Now I'm going to give you my sum opinion.
*SNIP*
Staying carries no immediate and realistic risk, and is stable, but stagnant.
Moving carries no immediate and realistic risk, and is stable, but growing.
We are not gaining members. We are maintaining a roughly consistent number. That number is not sufficient to run more advanced games. This number has not increased in my three years of participation. There is no validity to the notion our community is growing. We are simply cycling equivalent numbers. It is not broken in that respect, but it is stagnant.
There is no realistic reason to fear some sort of horde of n00bs charging over the horizon like a Mongol horde unless you believe they have a malicious logic built around the intentional destruction of this past-time. If they do not fit in, they will not be integrated, they will lose interest, and they will leave. That is human behavior. Failing that, moderators can be deployed--and by the way, they don't pay attention here as much as they should, and that is not a good thing in most instances, despite what some of you may think. You want the Wild West, go to *****. There is no reason to believe that n00bs would come in greater proportions than they already do. The issue of greater numbers period and orientation is an issue, but not an insurmountable one through the establishment, expansion, and refurbishment of institutions such as the Wiki, Guide, training NESes, mentoring, and so on. It would simply require greater input and a more diversified carrot-and-stick approach.
There is no realistic premise behind the fears of "data loss" or "work." Thunderfall changes where the URL is displayed on the main forum. You don't have to twitch a muscle or fire a single neuron. You're doing more work by arguing the point than you would have to if a move were settled.
There is no realistic risk of instability. If all that changes is where the link is displayed, how are we destabilized? We remain here. We are not thrown into disorder before having to deal with a (presumably) increased number of arrivals. There is therefore no instability.
There is no realistic reason to fear radical changes to our community. Change will happen regardless of whether you want it to or not. That's life. If you're here to affect that change and guide it, why should you be concerned?
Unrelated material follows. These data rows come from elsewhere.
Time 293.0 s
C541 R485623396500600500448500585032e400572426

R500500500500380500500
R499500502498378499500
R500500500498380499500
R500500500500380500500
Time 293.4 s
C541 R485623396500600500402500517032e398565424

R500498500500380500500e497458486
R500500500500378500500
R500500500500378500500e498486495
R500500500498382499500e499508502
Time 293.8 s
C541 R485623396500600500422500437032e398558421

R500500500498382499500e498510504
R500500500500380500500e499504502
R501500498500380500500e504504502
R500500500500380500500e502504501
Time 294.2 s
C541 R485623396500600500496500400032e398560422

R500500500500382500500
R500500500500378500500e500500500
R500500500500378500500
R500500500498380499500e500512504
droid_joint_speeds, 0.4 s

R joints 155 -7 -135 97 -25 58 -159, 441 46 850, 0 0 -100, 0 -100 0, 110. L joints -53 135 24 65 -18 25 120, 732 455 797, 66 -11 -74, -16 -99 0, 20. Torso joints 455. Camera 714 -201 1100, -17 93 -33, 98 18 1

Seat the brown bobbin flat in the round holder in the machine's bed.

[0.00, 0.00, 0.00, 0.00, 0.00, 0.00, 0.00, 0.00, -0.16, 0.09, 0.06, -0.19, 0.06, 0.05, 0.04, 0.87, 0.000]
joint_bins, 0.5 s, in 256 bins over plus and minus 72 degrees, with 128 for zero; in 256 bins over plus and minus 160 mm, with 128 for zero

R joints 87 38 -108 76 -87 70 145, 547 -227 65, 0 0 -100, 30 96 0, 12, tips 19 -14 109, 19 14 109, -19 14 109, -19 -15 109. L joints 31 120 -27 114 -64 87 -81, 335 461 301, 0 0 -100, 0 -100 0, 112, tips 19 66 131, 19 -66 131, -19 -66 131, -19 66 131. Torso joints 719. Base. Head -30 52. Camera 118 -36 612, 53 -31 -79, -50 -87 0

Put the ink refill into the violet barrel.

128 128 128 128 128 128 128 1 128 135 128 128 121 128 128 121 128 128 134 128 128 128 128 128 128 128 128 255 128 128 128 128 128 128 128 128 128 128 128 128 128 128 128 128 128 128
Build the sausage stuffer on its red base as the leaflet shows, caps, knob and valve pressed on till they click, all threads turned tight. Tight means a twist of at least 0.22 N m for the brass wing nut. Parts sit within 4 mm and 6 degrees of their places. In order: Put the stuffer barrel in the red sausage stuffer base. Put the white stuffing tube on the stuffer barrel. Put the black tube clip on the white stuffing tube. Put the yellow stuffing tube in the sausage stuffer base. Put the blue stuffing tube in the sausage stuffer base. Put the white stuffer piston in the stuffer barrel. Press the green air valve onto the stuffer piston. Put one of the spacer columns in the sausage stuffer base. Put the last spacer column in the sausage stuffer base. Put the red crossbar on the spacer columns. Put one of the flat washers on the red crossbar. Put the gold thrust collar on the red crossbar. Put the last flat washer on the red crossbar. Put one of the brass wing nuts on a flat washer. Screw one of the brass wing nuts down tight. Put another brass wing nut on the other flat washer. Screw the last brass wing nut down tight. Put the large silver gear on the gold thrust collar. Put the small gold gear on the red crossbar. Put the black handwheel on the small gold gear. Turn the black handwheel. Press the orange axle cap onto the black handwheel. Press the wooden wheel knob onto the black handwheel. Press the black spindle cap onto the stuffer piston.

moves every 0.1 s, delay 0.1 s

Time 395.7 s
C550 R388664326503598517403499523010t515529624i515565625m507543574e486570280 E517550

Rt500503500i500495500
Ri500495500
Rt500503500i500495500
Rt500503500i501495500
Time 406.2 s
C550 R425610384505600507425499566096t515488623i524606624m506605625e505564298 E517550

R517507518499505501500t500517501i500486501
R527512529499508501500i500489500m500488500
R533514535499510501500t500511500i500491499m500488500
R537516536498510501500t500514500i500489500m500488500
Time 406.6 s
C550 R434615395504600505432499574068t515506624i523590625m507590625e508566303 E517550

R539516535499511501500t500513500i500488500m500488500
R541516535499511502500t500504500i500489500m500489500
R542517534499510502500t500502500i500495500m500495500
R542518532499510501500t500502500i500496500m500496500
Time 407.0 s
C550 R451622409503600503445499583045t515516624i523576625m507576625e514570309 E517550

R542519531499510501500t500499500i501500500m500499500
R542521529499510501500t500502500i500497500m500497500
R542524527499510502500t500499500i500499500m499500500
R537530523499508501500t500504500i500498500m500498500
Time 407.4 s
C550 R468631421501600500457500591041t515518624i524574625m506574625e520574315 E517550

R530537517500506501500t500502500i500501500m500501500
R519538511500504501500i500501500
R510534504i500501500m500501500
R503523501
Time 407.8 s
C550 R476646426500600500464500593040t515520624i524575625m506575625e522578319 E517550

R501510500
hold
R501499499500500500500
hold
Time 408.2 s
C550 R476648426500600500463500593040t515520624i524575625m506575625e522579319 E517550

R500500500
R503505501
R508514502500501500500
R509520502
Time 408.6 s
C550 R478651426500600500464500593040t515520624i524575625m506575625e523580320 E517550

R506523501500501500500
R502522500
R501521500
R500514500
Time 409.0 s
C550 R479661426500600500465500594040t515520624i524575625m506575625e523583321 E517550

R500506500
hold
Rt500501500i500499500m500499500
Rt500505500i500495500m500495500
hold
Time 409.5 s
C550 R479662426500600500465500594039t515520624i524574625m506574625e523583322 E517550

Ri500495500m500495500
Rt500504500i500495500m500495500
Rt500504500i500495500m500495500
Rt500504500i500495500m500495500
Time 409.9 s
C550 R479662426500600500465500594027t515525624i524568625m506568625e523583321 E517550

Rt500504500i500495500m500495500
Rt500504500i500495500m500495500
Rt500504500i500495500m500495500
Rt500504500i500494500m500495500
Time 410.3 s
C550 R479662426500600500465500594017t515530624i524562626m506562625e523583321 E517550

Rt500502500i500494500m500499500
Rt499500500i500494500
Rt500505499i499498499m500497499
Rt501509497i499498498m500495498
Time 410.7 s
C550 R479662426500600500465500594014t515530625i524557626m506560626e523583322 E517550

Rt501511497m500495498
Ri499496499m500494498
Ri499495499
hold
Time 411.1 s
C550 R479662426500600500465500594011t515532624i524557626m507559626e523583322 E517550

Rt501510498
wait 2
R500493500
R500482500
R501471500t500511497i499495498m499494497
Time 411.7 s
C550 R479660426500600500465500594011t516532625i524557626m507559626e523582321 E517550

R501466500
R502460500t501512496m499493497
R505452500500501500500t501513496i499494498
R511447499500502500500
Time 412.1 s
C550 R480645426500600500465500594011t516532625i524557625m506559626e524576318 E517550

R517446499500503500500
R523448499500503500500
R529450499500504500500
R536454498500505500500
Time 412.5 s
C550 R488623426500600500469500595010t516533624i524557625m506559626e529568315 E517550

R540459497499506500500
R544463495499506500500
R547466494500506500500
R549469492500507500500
Some of you are worried about it occurring here, but most of the same of you have no qualms about spreading our hobby elsewhere where it will inevitably mutate out of control and become alien. I fail to see the logic.
So the question it really boils down to is: do you want to see more people, or not?
I do, because I like the prospects they enable for running a more diversified suite of settings, and in filling out existing genres of games.